Would a garbage pickup ever help save a life? If you ask the town officials in Stuart, the answer likely is a resounding, “Yes.”
That likely is because the town manager and his assistant take their jobs seriously, but not so much their titles. They both roll up their sleeves to help with the more mundane duties – including garbage pickup.
Assistant Town Manager Billy Gammons recently donned a jacket before heading out to help on the garbage route. While going about his work, Gammons noticed that one resident, Ruth Harnsburger, hadn’t set her bag of garbage out for pickup, which, he said, was unusual.
“Ruthie always has a little small bag of trash every Tuesday when we do her run,” Gammons said. “I’ve been picking it up for years and years. It’s always the same scenario every single Tuesday. I noticed her car was there, so I knew she was there.”
Gammons decided to check on her, went to the house, and knocked on the door.
“I heard a voice from her back porch, and I walked around and asked about her trash,” Gammons said, adding that Harnsburger said, ‘hold on.’
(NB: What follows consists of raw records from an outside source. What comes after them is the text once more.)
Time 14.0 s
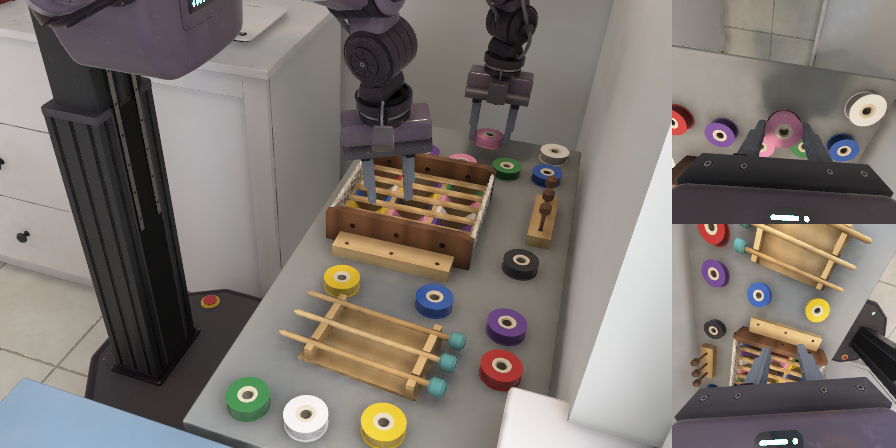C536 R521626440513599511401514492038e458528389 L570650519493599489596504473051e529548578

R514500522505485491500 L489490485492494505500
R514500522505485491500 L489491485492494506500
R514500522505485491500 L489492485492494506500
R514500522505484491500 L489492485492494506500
She then brought the single bag of garbage out, and when Gammons saw her, he asked if she felt okay. He said he was told, “no, I don’t feel good. I don’t feel right.”
Harnsburger was on the phone with a family member, he recalled. Even after leaving the home, Gammons said he felt someone needed to check on ‘Ruthie.’
“I left there, and it bothered me, so I went to her neighbor next door and told her about Ruthie,” Gammons said. “I told her ‘you really need to go down and check on her. Something’s not right. She doesn’t look well, and she said her voice was really weak and shallow.’
When the neighbor later went to check on Harnsburger, she took her to the emergency room where it was determined that Harnsburger had COVID-19 and pneumonia.
Harnsburger said she stayed in the hospital for 10 days after her neighbor took her to the emergency room. She has since recovered.
But “if it hadn’t been for him, I don’t know what would have happened,” she said, adding it’s possible that Gammons’ actions saved her life.
“I didn’t know I was as sick as I was, and I had been dragging on for a while,” she said.
“I’m just tickled that I was there and noticed that she was” not feeling well, Gammons said.
Since then, “I’ve had a couple of other ladies that after that told me” they wanted me to check on them too, he said, adding that he replied. “ma’am if you don’t have your trash, I’ll come and knock.’”
Gammons said this is the first time a situation like this has happened in the 20 years he’s helped with trash pick-up, and during his 23-year tenure with the town.
But “sometimes if they (residents) didn’t have their bags out for a while, I’ll go check on them,” he said.
Town Manager Bryce Simmons said Gammons continues to be a dedicated employee to the town, but more importantly to its residents.
“It’s rare to find someone that cares enough about the community to notice when something is out of place, act on it, and want nothing in return for doing so,” Simmons said. “I know that Billy doesn’t see it this way, but he deserves to be treated like a hero.”